Durante un atto di trasgressione una persona che viola una regola morale può provare senso di colpa o vergogna per il danno arrecato alla vittima, oppure può provare sensazione o orgoglio per i suoi adempimenti. In questo caso i sentimenti di orgoglio possono rivelare un atteggiamento di disimpegno nei confronti della vittima e una mancanza di senso di responsabilità personale da parte del soggetto.
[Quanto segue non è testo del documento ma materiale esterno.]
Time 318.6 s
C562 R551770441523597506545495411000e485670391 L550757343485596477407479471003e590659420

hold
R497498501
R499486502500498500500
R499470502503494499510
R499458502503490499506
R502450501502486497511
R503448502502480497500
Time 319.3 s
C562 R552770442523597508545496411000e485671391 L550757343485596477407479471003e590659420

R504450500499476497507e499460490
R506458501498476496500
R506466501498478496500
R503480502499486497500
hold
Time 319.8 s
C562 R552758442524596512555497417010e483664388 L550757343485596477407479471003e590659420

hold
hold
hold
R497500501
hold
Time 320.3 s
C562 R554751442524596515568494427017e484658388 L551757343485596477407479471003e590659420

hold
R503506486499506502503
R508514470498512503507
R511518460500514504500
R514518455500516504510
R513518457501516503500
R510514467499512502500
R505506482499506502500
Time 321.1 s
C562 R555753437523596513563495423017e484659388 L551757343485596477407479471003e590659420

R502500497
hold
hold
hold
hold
Secondo Bandura (1991) questo processo di disimpegno morale può determinare la necessità dei partecipanti di disattivare i controlli morali e le sanzioni personali e di giustificare il loro comportamento negativo.
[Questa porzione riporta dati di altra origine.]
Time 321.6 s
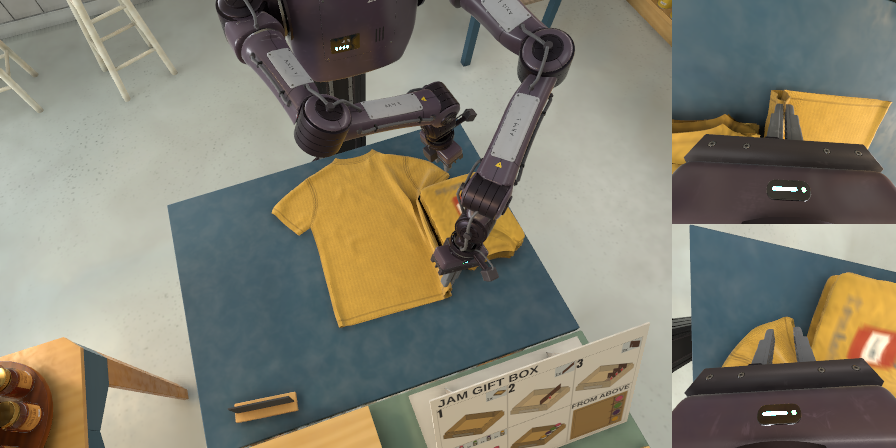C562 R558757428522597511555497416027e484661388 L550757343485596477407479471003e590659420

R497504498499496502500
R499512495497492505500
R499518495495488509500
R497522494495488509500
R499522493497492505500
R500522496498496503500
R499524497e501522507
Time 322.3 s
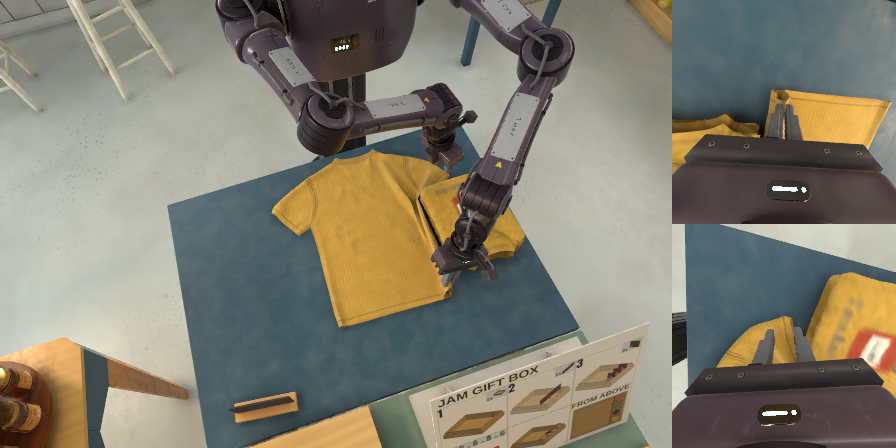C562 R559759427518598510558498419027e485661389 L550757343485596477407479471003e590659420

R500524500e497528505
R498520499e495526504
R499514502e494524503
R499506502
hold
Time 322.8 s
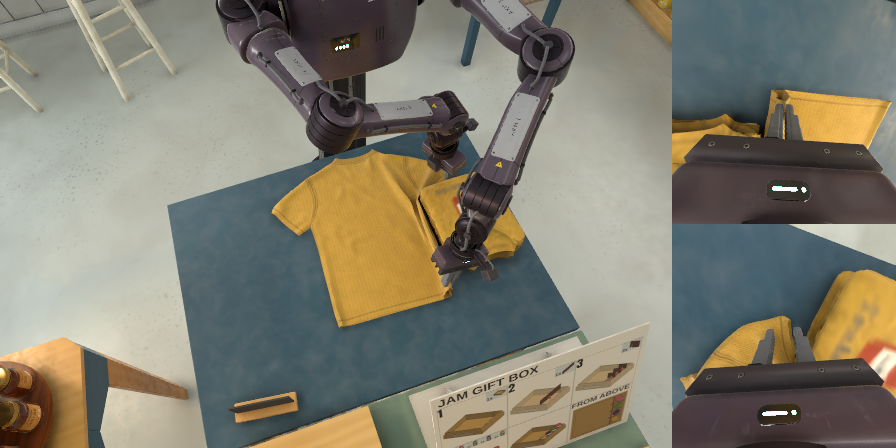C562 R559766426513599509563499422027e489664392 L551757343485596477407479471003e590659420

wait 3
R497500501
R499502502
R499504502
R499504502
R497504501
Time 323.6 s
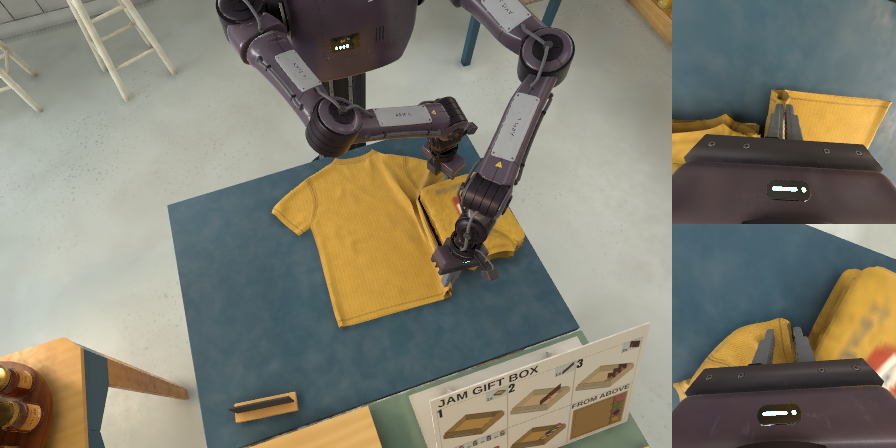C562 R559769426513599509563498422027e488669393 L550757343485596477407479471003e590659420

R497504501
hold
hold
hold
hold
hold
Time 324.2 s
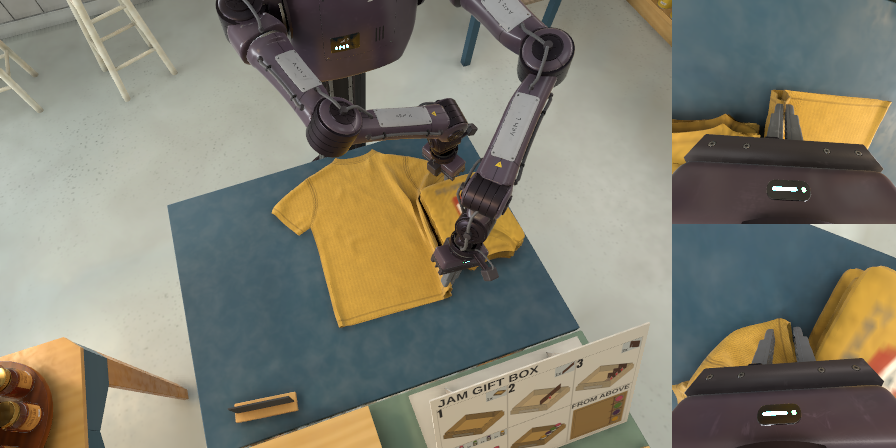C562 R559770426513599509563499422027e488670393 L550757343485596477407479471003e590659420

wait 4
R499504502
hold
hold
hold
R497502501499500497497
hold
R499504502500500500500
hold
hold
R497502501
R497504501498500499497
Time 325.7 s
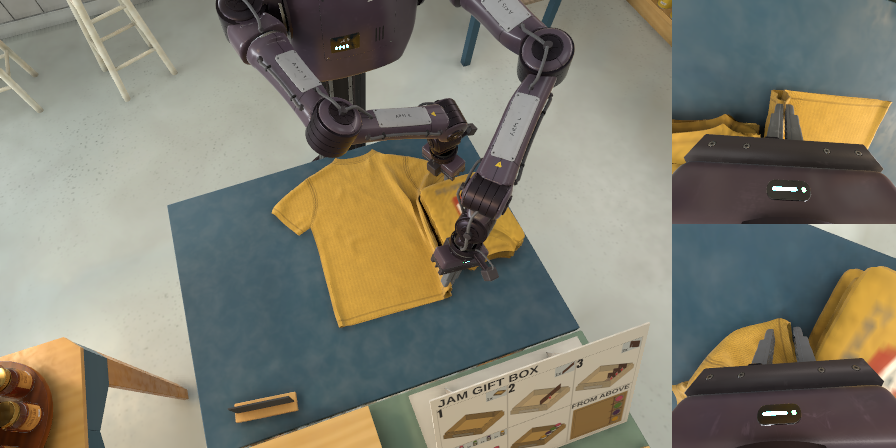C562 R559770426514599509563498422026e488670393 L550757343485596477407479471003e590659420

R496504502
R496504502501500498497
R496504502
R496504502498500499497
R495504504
In sintesi, lo studio mostra che in risposta a ripetuti attacchi aggressivi (ad esempio il bullismo) i bambini possono apprendere la situazione in termini di responsabilità, o dalla parte opposta, in termini di disimpegno. Secondo il modello rappresentato nella figura seguente. Emozioni negative autocoscienti come colpa e vergogna sono da un lato di un possibile continuum, essendo queste le emozioni di responsabilità che esprimono la condanna morale del comportamento negativo.
Qui è rappresentato il continuum tra emozioni di responsabilità ed emozioni di disimpegno. Come puoi vedere ci sono relazioni tra queste emozioni e il relativo ragionamento.
Questo modello ha un impatto diretto sulla vita scolastica e anche sulla correlata espressione di comportamento nei partecipanti agli atti di bullismo (tutti i casi inclusi bulli, vittime e astanti). Nel grafico seguente puoi vedere che c’è un aumento critico delle emozioni di disimpegno nei partecipanti agli atti di bullismo. Questo aumento è significativamente più elevato nei bulli.
Il quadro delle emozioni è specificamente adeguato secondo la teoria del disimpegno morale della Bandura e può darci interessanti punti di vista sulla riduzione della violenza nelle scuole da una parte e anche per la promozione della responsabilità.